BERNARDS TWP., NJ - The sign had said A&P would close at 6 p.m. on Wednesday, Nov. 18. But by about 5:15 p.m. customers who had arrived for one final shopping trip in search of deeply slashed prices at the supermarket found themselves turned away or locked out as the store closed permanently after 13 years in Basking Ridge.
"It was really busy," Jacob Ripper, a clerk at the store who was helping a customer load her minivan with dozens of bags of bargains, said of the A&P's last day being open at Dewy Meadow Village shopping center .
Indeed, the parking lot by the supermarket was still fairly full shortly after 5 p.m., and customers remained inside the store, lined up at checkout lines, even after additional shoppers were told the store had closed.
The customer whose van was being loaded by Ripper said merchandise was discounted by between 80 to more than 90 percent by closing time. Lesser discounts had been offered in previous weeks.
A&P is closing or selling all of its stores, and laying off employees, as a result of bankruptcy filing.
Since 2002, A&P has been the anchor store at Dewy Meadow Village, said Henry Feldman, owner and president of Henry's Fine Jewelry, which he said the the very next business to move into the shopping center off King George Road.
Feldman reiterated on Wednesday that he would prefer that another food or other retail store move into the largest space at Dewy Meadow Village, rather than a residential development containing a mix of luxury and affordable housing that has been proposed by Bernards Plaza Associates, owner of the shopping center.
Feldman has been trying to encourage Trader Joe's to move another food store into the space being vacated. However, he added, "I am trying to bring in any good retailer."
Concept plans were presented for 141 rental units in a four-story building to replace the now-closed supermarket were publicly presented at last month's Bernards Township Committee meeting. The idea of residential development at a retail center did not win the favor of township officials at that meeting.
However, the proposed developers have "intervened" in a statewide court case on affordable housing requirements, and is seeking to make proposed housing at Dewy Meadow and nearby Crown Court part of Bernards Township's required affordable plan. Under the plan, 85 percent of the housing would be for upscale units, and 15 percent for subsidized housing for low- to moderate-income residents.
Bernards Township officials, meantime, contend that the state has already met its affordable housing obligation through several rounds of construction and renovation of housing units.
Mayor John Malay, after hearing what he stressed was merely an informational presentation before the Township Committee, said that Dewy Meadow Village was constructed as a retail center. The property remains zoned for commercial use under the township's zoning ordinances, he added.

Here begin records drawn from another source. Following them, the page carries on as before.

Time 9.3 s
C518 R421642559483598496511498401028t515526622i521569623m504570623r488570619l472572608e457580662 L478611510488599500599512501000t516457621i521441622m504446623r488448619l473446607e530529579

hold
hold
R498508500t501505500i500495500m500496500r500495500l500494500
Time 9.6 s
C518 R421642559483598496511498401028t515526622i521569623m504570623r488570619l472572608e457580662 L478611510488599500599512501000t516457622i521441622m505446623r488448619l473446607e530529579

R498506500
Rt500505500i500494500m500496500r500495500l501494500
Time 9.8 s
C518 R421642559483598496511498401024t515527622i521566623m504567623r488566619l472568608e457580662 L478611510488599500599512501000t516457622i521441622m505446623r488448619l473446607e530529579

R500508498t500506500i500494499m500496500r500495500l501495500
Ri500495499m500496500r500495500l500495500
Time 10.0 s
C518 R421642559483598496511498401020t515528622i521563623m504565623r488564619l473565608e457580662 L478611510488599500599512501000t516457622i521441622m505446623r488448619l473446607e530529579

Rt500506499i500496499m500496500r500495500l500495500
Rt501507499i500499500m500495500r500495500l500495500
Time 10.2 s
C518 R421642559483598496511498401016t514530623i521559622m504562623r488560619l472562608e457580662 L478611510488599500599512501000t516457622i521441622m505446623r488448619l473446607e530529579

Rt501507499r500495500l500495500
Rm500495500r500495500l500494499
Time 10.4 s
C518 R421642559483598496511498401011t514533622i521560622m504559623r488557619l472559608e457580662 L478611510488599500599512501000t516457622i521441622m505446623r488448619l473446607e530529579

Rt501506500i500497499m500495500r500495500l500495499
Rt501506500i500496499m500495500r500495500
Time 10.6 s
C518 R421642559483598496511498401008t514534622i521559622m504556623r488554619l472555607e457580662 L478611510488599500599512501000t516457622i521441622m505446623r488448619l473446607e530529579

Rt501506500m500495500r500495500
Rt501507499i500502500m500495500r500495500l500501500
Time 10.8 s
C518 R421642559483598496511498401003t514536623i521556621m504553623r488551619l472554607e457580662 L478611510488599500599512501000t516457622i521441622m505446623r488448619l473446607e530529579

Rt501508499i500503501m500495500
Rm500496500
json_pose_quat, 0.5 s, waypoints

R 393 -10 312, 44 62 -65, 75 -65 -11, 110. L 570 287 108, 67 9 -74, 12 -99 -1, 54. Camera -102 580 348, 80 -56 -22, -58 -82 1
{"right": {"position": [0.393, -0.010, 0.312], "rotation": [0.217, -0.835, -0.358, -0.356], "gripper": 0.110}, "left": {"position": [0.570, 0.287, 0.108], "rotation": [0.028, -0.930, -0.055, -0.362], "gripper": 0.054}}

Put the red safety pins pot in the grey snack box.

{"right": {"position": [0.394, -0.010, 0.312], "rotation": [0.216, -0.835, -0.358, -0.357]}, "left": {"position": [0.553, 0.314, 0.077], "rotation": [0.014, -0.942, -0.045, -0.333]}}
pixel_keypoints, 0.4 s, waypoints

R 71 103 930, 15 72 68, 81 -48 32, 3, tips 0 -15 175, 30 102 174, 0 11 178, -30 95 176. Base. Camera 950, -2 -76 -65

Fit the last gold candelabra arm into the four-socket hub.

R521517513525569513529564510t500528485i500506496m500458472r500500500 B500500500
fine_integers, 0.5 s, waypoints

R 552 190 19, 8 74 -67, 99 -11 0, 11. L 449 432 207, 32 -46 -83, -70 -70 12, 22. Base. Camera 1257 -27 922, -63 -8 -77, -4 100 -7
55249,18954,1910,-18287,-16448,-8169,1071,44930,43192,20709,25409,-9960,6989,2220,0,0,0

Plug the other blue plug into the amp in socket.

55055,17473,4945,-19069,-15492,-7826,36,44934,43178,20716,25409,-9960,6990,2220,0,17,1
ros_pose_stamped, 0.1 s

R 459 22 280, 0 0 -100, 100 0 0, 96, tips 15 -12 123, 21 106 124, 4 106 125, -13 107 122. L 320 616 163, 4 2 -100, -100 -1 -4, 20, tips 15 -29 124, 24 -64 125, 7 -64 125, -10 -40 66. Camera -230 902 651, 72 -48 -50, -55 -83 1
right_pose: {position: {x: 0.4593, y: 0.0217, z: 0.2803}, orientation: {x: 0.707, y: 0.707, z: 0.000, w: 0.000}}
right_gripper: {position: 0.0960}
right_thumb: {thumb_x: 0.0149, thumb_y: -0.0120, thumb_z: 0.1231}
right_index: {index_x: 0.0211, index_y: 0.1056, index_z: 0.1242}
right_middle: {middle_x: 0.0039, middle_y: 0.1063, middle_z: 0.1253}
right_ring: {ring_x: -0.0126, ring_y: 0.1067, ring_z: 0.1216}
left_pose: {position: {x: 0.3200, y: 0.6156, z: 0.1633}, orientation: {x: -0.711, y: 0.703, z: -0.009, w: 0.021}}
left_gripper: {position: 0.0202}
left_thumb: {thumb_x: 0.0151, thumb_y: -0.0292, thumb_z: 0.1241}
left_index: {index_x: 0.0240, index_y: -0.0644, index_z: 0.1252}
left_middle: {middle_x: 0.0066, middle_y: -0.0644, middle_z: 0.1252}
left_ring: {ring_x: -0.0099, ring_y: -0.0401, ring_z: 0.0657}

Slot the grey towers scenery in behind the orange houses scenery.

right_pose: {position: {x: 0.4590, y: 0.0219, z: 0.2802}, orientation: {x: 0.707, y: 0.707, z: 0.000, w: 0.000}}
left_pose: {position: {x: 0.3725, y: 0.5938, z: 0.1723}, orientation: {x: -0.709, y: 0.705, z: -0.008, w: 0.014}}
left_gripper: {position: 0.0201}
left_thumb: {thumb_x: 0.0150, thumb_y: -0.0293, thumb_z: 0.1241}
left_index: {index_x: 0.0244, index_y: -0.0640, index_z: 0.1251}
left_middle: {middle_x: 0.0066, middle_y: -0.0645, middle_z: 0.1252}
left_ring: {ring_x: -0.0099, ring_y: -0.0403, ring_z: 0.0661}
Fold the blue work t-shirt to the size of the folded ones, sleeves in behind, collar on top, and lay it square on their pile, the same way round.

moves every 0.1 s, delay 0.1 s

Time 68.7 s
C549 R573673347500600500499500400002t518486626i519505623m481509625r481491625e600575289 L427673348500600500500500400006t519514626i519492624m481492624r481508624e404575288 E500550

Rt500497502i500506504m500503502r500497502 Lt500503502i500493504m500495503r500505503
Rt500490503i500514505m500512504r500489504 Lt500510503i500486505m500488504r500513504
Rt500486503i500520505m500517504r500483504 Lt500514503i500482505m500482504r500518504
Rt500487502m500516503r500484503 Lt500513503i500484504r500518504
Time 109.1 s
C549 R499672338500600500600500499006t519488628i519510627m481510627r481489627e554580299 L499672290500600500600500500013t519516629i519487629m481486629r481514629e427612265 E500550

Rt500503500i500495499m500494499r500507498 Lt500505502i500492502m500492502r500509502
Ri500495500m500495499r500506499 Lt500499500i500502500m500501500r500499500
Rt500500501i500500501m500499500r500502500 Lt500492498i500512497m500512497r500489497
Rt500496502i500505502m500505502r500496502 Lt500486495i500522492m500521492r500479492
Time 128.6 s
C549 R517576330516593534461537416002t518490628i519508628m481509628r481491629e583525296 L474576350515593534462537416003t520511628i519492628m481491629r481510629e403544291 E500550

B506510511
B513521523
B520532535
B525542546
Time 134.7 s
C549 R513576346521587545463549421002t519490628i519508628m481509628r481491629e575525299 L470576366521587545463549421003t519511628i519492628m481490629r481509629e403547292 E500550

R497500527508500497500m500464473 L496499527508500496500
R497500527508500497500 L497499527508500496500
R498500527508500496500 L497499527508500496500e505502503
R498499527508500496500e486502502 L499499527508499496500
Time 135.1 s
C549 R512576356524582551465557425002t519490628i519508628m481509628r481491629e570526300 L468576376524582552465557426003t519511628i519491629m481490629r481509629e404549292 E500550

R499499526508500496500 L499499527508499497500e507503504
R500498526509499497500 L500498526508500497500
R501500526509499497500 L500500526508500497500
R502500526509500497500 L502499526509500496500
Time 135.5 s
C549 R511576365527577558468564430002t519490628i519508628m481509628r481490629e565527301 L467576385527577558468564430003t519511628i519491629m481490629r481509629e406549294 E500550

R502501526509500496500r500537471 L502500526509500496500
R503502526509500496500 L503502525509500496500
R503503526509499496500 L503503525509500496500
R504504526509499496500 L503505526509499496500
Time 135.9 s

"Unless this is overturned in court, no construction of affordable housing will be done at Dewy Meadow or anywhere else," Malay added in a later email to another Dewy Meadow merchant.
Another shopper who showed up at the A&P parking lot at about 5:40 p.m.--Chris Ruby of the Millington section of nearby Long Hill Township--said that in her opinion, the construction of townhouses and condos on the property would bring too much traffic congestion onto the site. She noted that such housing already exists nearby.
As for herself, Ruby said she had been "hoping for bargains" at A&P on its last day. But she was too late, and the entrance to the store was already locked.